Sat Jun 8 19:18:28 CEST 2013

Current sheep set jm->cluster_status SD_STATUS_OK if
1. itself is a first node to join the cluster, and
2. a number of nodes of latest epoch is 1

This is an invalid behavior. For example, the behavior allows such a
situation:
1. create a cluster with 2 nodes
2. format the cluster with --copies 2
3. kill single sheep
4. shutdown the cluster
5. launch single sheep
6. the status of the cluster is SD_STATUS_OK

This patch solves the problem. The second condition is now checked
with have_enough_zones().

Signed-off-by: Hitoshi Mitake <mitake.hitoshi at lab.ntt.co.jp>
---
 sheep/group.c |   10 ++--------
 1 files changed, 2 insertions(+), 8 deletions(-)

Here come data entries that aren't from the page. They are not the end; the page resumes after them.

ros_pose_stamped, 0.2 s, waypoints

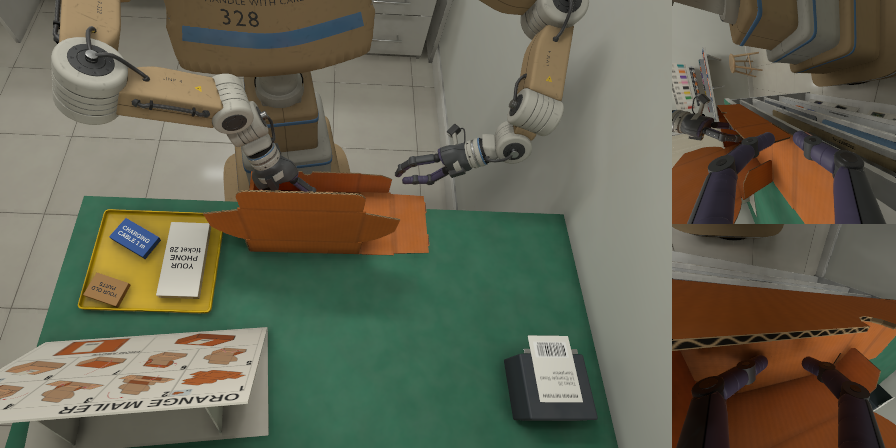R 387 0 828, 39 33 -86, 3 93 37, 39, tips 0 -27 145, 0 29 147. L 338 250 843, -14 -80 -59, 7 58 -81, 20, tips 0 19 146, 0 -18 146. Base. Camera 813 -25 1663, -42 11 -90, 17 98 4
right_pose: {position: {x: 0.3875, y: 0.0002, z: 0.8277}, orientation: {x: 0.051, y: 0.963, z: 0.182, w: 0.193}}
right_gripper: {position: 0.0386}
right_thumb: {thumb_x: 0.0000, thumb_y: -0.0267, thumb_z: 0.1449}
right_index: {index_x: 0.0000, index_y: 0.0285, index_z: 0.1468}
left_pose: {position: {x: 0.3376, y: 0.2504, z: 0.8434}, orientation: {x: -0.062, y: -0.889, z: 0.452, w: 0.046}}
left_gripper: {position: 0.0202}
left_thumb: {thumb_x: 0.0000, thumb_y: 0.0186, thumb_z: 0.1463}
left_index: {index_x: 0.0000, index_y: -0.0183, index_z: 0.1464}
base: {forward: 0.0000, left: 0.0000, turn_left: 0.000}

diff --git a/sheep/group.c b/sheep/group.c
index f74ef10..48040bf 100644
--- a/sheep/group.c
+++ b/sheep/group.c
@@ -994,12 +994,10 @@ enum cluster_join_result sd_check_join_cb(const struct sd_node *joining,
 	}
 
 	if (node_is_local(joining)) {
-		struct sd_node entries[SD_MAX_NODES];
-		int nr_entries;
 		uint32_t epoch;
 
 		/*
-		 * If I'm the first sheep joins in corosync, I
+		 * If I'm the first sheep joins the cluster, I
 		 * becomes the master without sending JOIN.
 		 */
 
@@ -1017,14 +1015,10 @@ enum cluster_join_result sd_check_join_cb(const struct sd_node *joining,
 			return CJ_RES_FAIL;
 		}
 
-		nr_entries = epoch_log_read(epoch, entries, sizeof(entries));
-		if (nr_entries == -1)
-			return CJ_RES_FAIL;
-
 		sys->epoch = epoch;
 		jm->ctime = get_cluster_ctime();
 
-		if (nr_entries == 1)
+		if (have_enough_zones())
 			jm->cluster_status = SD_STATUS_OK;
 		return CJ_RES_SUCCESS;
 	}
-- 
1.7.5.1